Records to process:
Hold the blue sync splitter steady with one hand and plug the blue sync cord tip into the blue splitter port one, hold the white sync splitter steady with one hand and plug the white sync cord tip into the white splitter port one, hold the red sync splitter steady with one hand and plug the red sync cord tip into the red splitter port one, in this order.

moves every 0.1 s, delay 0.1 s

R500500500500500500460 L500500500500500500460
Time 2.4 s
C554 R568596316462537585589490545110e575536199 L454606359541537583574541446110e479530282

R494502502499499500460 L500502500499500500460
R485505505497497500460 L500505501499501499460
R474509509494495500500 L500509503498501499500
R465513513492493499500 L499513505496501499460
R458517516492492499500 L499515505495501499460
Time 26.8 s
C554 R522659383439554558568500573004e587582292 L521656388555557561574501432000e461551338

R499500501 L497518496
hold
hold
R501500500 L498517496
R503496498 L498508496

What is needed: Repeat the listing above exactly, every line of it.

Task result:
Hold the blue sync splitter steady with one hand and plug the blue sync cord tip into the blue splitter port one, hold the white sync splitter steady with one hand and plug the white sync cord tip into the white splitter port one, hold the red sync splitter steady with one hand and plug the red sync cord tip into the red splitter port one, in this order.

moves every 0.1 s, delay 0.1 s

R500500500500500500460 L500500500500500500460
Time 2.4 s
C554 R568596316462537585589490545110e575536199 L454606359541537583574541446110e479530282

R494502502499499500460 L500502500499500500460
R485505505497497500460 L500505501499501499460
R474509509494495500500 L500509503498501499500
R465513513492493499500 L499513505496501499460
R458517516492492499500 L499515505495501499460
Time 26.8 s
C554 R522659383439554558568500573004e587582292 L521656388555557561574501432000e461551338

R499500501 L497518496
hold
hold
R501500500 L498517496
R503496498 L498508496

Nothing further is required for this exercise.